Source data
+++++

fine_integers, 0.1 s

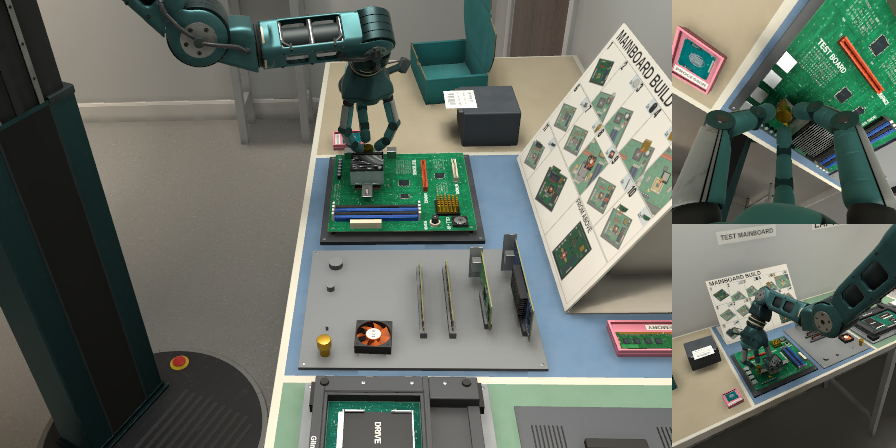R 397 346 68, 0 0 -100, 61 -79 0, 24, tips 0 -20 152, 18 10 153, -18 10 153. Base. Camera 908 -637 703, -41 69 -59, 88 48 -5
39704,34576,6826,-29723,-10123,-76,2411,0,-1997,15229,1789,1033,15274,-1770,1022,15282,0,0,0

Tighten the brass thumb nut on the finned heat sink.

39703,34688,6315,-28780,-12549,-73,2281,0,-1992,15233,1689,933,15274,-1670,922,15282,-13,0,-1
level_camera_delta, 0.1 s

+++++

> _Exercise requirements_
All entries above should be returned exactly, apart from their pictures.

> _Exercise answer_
fine_integers, 0.1 s

R 397 346 68, 0 0 -100, 61 -79 0, 24, tips 0 -20 152, 18 10 153, -18 10 153. Base. Camera 908 -637 703, -41 69 -59, 88 48 -5
39704,34576,6826,-29723,-10123,-76,2411,0,-1997,15229,1789,1033,15274,-1770,1022,15282,0,0,0

Tighten the brass thumb nut on the finned heat sink.

39703,34688,6315,-28780,-12549,-73,2281,0,-1992,15233,1689,933,15274,-1670,922,15282,-13,0,-1
level_camera_delta, 0.1 s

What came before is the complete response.